All of these point to a particular mindset that disrespects Guyanese. Persons of this mindset should not be welcome to Guyana. The authorities have to insist that all who come to these shores to do business or to work respect the culture of our people. If they do not, then regardless of how much money they have or how great are their investments in Guyana, they should not be allowed to operate in our country.
Guyana is not a backward country. Guyana is not an uncivilised place. It never was. Therefore those who come here must not just respect our laws but must respect our people. If they cannot do this, if they are found disrespecting the laws of Guyana, then they should be asked to leave along with their investments. It is simple as that. We cannot have persons coming to this country and behave as if they are better than us. They are free to believe they are but any attempt at manifesting this superiority smacks of discrimination and should not be tolerated.

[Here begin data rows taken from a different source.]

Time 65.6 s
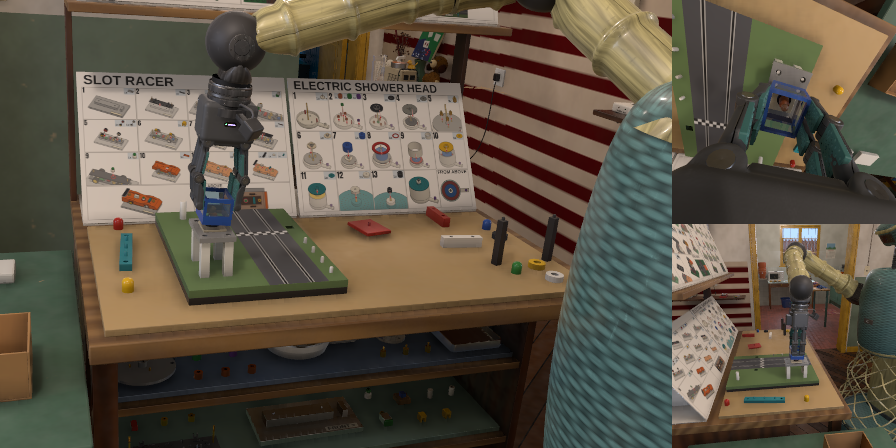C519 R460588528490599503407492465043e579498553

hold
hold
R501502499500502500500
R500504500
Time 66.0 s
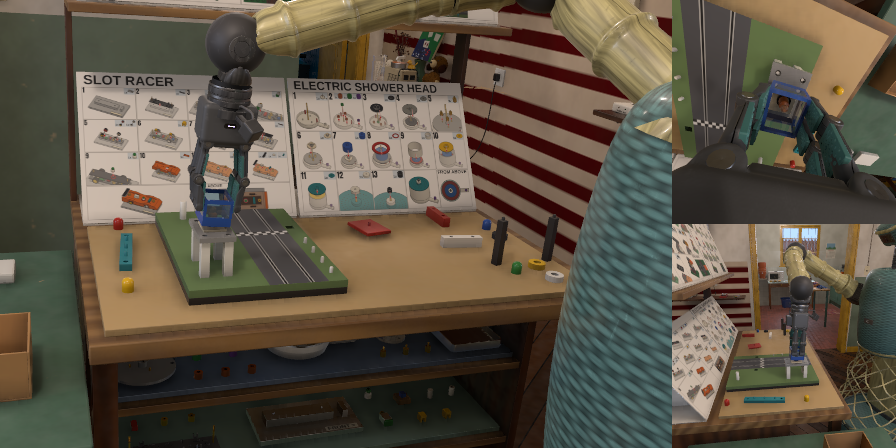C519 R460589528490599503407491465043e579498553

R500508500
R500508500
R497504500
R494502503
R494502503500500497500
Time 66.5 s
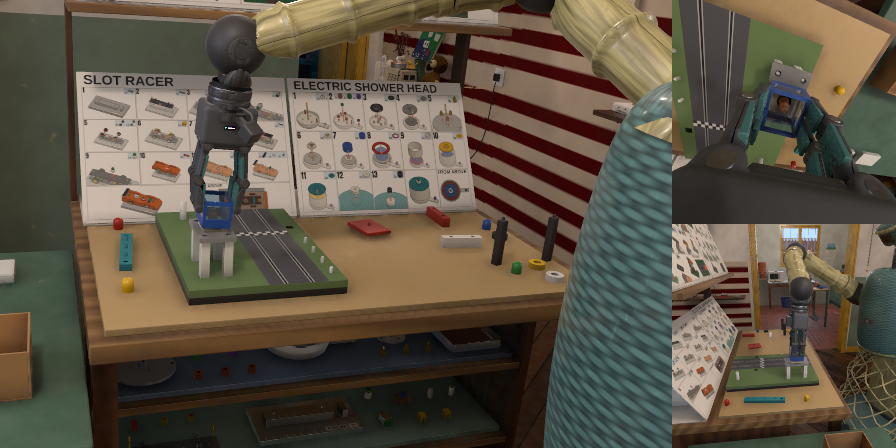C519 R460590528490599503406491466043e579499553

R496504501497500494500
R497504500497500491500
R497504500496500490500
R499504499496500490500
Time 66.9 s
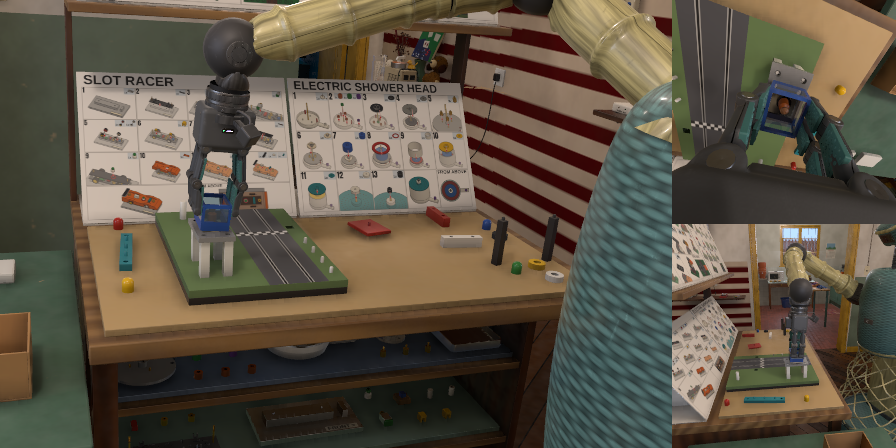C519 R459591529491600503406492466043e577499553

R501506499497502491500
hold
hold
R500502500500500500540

We cannot have also persons coming to this country and seeking to poison the minds of their compatriots that Guyanese are bad people who should be kept at a distance. Such an attitude treats Guyanese with contempt and treats our country as a colonial-style plantation fit only for exploitation. We should not allow that. Fortunately, the vast majority of foreign investors do not exhibit such tendencies. The vast majority of foreigners show respect for our culture and our people. They have local friends, attend local cocktails and get along well with others. They should be welcomed and encouraged.

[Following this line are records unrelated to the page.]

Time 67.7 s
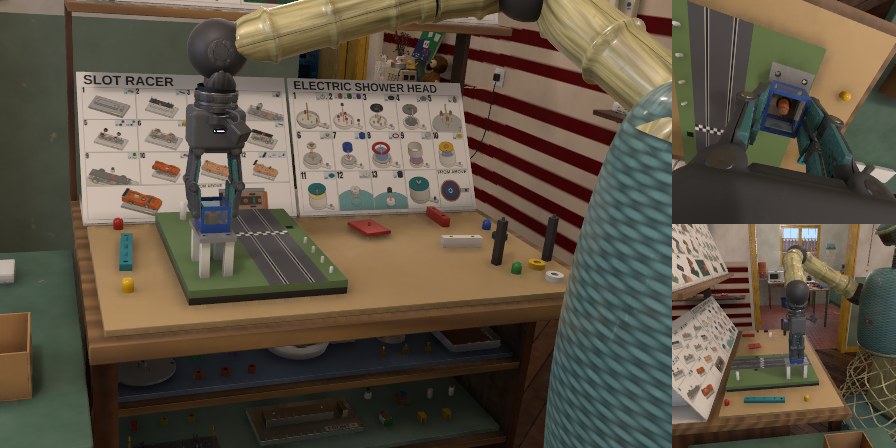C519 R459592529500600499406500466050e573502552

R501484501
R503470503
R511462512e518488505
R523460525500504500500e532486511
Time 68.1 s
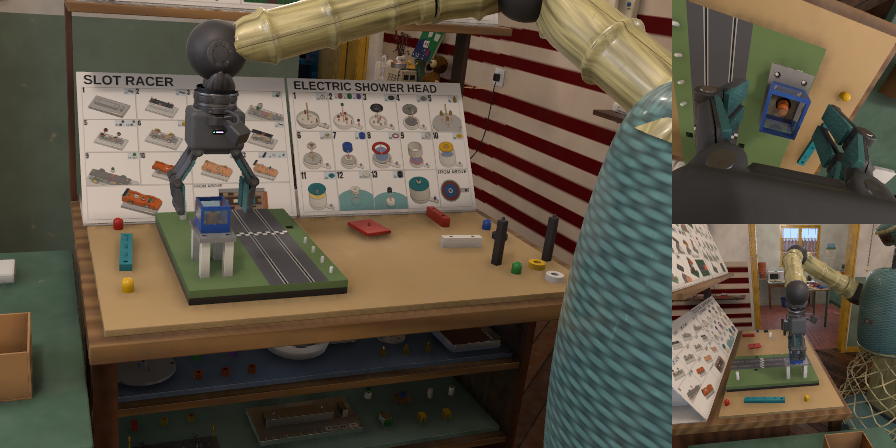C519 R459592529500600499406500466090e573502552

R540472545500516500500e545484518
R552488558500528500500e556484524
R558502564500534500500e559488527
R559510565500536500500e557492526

The danger however lies in those who have no respect for Guyanese, who see this country as their plantation and playground, a place whose only worth to them is judged by the money they make, the exploitation they invoke and the number of our women they can seduce. This small minority is contemptuous of our people and it is high time that the authorities pay keen attention to the actions of such persons. The authorities must make it clear to these persons that while in our country, they cannot behave as if we are a closed society. We are not. Guyana is a free country and while the policy of the government is to attract foreign investment, these foreign investors have to respect the culture of our people.
They cannot be allowed to do as they please. Their investment dollars does not give them that right. The most invidious forms of exploitation begin with a mindset that has contempt for our people and this is why the government needs to not wait until complaints arise before they act. They need to make it clear that no foreigner will be allowed to disrespect Guyanese. Not for all the money in the world.
(The views expressed in this article are those of the author and do not necessarily reflect the opinions and beliefs of this newspaper and its affiliates.)